Efficacy and safety of switching from the DPP-4 inhibitor sitagliptin to the human GLP-1 analog liraglutide after 52 weeks in metformin-treated patients with type 2 diabetes: a randomized, open-label trial.
Diabetes Care · 2012
Last updated 2026-05-28In a 52-week study of adults with type 2 diabetes on metformin, switching from sitagliptin to liraglutide (1.2 or 1.8 mg/day) further reduced blood sugar control by 0.2% to 0.5% and fasting blood sugar by 0.8 to 1.4 mmol/L. Participants also lost 1.6 to 2.5 kg more weight, and twice as many reached a target blood sugar level. Nausea was reported by 21% of participants after switching, but severe low blood sugar remained rare (3-4%).
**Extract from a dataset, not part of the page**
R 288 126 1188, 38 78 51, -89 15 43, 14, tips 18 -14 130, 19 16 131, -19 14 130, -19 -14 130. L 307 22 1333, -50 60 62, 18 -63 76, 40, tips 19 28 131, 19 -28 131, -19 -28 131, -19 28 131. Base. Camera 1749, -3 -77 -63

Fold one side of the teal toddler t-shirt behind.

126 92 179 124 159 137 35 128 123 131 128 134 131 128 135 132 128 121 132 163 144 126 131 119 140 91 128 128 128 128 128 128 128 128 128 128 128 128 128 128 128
AI summary of the abstract below.
| Journal | Diabetes Care, 2012 |
|---|---|
| Citations | 58 |
| Relative citation ratio | 1.78 |
| NIH percentile | 70 |
| Molecules | liraglutide |
| Conditions studied | Type 2 Diabetes |
Abstract
OBJECTIVE: To assess the efficacy and safety of switching from sitagliptin to liraglutide in metformin-treated adults with type 2 diabetes.
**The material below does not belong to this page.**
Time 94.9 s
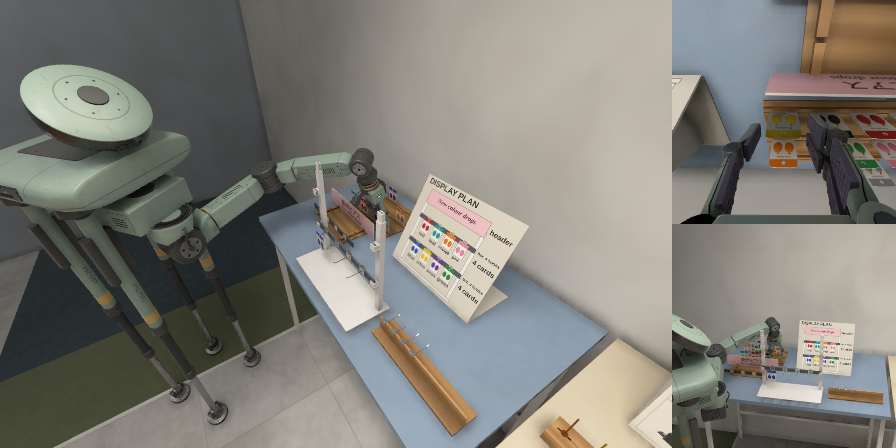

RESEARCH DESIGN AND METHODS: In an open-label trial, participants randomized to receive either liraglutide (1.2 or 1.8 mg/day) or sitagliptin (100 mg/day), each added to metformin, continued treatment for 52 weeks. In a 26-week extension, sitagliptin-treated participants were randomly allocated to receive instead liraglutide at either 1.2 or 1.8 mg/day, while participants originally randomized to receive liraglutide continued unchanged.
RESULTS: Although 52 weeks of sitagliptin changed glycosylated hemoglobin (HbA(1c)) by -0.9% from baseline, additional decreases occurred after switching to liraglutide (1.2 mg/day, -0.2%, P = 0.006; 1.8 mg/day, -0.5%, P = 0.0001). Conversion to liraglutide was associated with reductions in fasting plasma glucose (FPG) (1.2 mg/day, -0.8 mmol/L, P = 0.0004; 1.8 mg/day, -1.4 mmol/L, P < 0.0001) and body weight (1.2 mg/day, -1.6 kg; 1.8 mg/day, -2.5 kg; both P < 0.0001) and with an increased proportion of patients reaching HbA(1c) <7% (from ∼30% to ∼50%). Overall treatment satisfaction, assessed by the Diabetes Treatment Satisfaction Questionnaire, improved after switching to liraglutide (pooled 1.2 and 1.8 mg/day, 1.3; P = 0.0189). After switching, mostly transient nausea occurred in 21% of participants, and minor hypoglycemia remained low (3-4% of participants). Continuing liraglutide treatment at 1.2 mg/day and 1.8 mg/day for 78 weeks reduced HbA(1c) (baseline 8.3 and 8.4%, respectively) by -0.9 and -1.3%, respectively; FPG by -1.3 and -1.7 mmol/L, respectively; and weight by -2.6 and -3.1 kg, respectively, with 9-10% of participants reporting minor hypoglycemia.
CONCLUSIONS: Glycemic control, weight, and treatment satisfaction improved after switching from sitagliptin to liraglutide, albeit with a transient increase in gastrointestinal reactions.